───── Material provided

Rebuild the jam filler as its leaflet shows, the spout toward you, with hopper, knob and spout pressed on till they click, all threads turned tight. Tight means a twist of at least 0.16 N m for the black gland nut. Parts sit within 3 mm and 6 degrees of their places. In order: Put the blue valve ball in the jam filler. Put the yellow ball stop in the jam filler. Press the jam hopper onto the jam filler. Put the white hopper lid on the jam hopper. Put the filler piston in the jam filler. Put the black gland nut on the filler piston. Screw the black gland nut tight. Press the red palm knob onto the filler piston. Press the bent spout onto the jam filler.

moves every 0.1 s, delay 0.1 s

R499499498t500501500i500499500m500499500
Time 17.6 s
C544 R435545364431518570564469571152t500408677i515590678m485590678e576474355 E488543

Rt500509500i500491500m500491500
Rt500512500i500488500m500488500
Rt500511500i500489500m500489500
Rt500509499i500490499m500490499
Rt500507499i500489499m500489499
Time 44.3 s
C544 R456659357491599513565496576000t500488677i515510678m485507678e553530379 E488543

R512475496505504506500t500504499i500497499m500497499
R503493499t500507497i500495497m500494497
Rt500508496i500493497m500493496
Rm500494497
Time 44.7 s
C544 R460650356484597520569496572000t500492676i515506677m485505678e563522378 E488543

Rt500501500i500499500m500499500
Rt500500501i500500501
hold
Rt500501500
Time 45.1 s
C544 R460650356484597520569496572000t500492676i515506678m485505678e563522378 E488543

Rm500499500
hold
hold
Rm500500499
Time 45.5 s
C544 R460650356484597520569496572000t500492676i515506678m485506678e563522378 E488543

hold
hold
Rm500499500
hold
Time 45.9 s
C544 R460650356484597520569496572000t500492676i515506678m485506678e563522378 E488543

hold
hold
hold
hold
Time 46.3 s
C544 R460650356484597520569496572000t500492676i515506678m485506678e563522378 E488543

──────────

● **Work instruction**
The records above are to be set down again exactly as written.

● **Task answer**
Rebuild the jam filler as its leaflet shows, the spout toward you, with hopper, knob and spout pressed on till they click, all threads turned tight. Tight means a twist of at least 0.16 N m for the black gland nut. Parts sit within 3 mm and 6 degrees of their places. In order: Put the blue valve ball in the jam filler. Put the yellow ball stop in the jam filler. Press the jam hopper onto the jam filler. Put the white hopper lid on the jam hopper. Put the filler piston in the jam filler. Put the black gland nut on the filler piston. Screw the black gland nut tight. Press the red palm knob onto the filler piston. Press the bent spout onto the jam filler.

moves every 0.1 s, delay 0.1 s

R499499498t500501500i500499500m500499500
Time 17.6 s
C544 R435545364431518570564469571152t500408677i515590678m485590678e576474355 E488543

Rt500509500i500491500m500491500
Rt500512500i500488500m500488500
Rt500511500i500489500m500489500
Rt500509499i500490499m500490499
Rt500507499i500489499m500489499
Time 44.3 s
C544 R456659357491599513565496576000t500488677i515510678m485507678e553530379 E488543

R512475496505504506500t500504499i500497499m500497499
R503493499t500507497i500495497m500494497
Rt500508496i500493497m500493496
Rm500494497
Time 44.7 s
C544 R460650356484597520569496572000t500492676i515506677m485505678e563522378 E488543

Rt500501500i500499500m500499500
Rt500500501i500500501
hold
Rt500501500
Time 45.1 s
C544 R460650356484597520569496572000t500492676i515506678m485505678e563522378 E488543

Rm500499500
hold
hold
Rm500500499
Time 45.5 s
C544 R460650356484597520569496572000t500492676i515506678m485506678e563522378 E488543

hold
hold
Rm500499500
hold
Time 45.9 s
C544 R460650356484597520569496572000t500492676i515506678m485506678e563522378 E488543

hold
hold
hold
hold
Time 46.3 s
C544 R460650356484597520569496572000t500492676i515506678m485506678e563522378 E488543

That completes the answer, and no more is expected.